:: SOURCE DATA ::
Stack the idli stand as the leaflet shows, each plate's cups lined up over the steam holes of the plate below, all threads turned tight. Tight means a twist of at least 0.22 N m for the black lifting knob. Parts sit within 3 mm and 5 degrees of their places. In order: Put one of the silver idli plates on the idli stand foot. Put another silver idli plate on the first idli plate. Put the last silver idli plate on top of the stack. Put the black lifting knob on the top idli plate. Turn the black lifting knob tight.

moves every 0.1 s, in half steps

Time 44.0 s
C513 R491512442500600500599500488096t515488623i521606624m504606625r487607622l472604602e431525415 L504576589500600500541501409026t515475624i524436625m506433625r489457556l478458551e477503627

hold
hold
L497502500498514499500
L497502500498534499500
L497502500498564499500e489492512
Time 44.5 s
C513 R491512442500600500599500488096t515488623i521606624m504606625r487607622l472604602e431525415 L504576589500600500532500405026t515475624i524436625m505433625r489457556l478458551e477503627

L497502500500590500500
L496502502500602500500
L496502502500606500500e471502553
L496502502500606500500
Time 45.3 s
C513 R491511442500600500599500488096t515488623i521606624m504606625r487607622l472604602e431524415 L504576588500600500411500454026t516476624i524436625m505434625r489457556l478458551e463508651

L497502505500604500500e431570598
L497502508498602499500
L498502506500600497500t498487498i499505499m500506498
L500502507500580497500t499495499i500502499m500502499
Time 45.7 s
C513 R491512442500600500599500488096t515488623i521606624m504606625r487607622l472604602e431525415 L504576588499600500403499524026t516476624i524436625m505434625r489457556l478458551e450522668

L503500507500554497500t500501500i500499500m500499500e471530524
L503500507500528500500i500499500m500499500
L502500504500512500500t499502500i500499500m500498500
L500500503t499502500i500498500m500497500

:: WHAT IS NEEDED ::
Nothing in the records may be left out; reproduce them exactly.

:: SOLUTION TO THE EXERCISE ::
Stack the idli stand as the leaflet shows, each plate's cups lined up over the steam holes of the plate below, all threads turned tight. Tight means a twist of at least 0.22 N m for the black lifting knob. Parts sit within 3 mm and 5 degrees of their places. In order: Put one of the silver idli plates on the idli stand foot. Put another silver idli plate on the first idli plate. Put the last silver idli plate on top of the stack. Put the black lifting knob on the top idli plate. Turn the black lifting knob tight.

moves every 0.1 s, in half steps

Time 44.0 s
C513 R491512442500600500599500488096t515488623i521606624m504606625r487607622l472604602e431525415 L504576589500600500541501409026t515475624i524436625m506433625r489457556l478458551e477503627

hold
hold
L497502500498514499500
L497502500498534499500
L497502500498564499500e489492512
Time 44.5 s
C513 R491512442500600500599500488096t515488623i521606624m504606625r487607622l472604602e431525415 L504576589500600500532500405026t515475624i524436625m505433625r489457556l478458551e477503627

L497502500500590500500
L496502502500602500500
L496502502500606500500e471502553
L496502502500606500500
Time 45.3 s
C513 R491511442500600500599500488096t515488623i521606624m504606625r487607622l472604602e431524415 L504576588500600500411500454026t516476624i524436625m505434625r489457556l478458551e463508651

L497502505500604500500e431570598
L497502508498602499500
L498502506500600497500t498487498i499505499m500506498
L500502507500580497500t499495499i500502499m500502499
Time 45.7 s
C513 R491512442500600500599500488096t515488623i521606624m504606625r487607622l472604602e431525415 L504576588499600500403499524026t516476624i524436625m505434625r489457556l478458551e450522668

L503500507500554497500t500501500i500499500m500499500e471530524
L503500507500528500500i500499500m500499500
L502500504500512500500t499502500i500499500m500498500
L500500503t499502500i500498500m500497500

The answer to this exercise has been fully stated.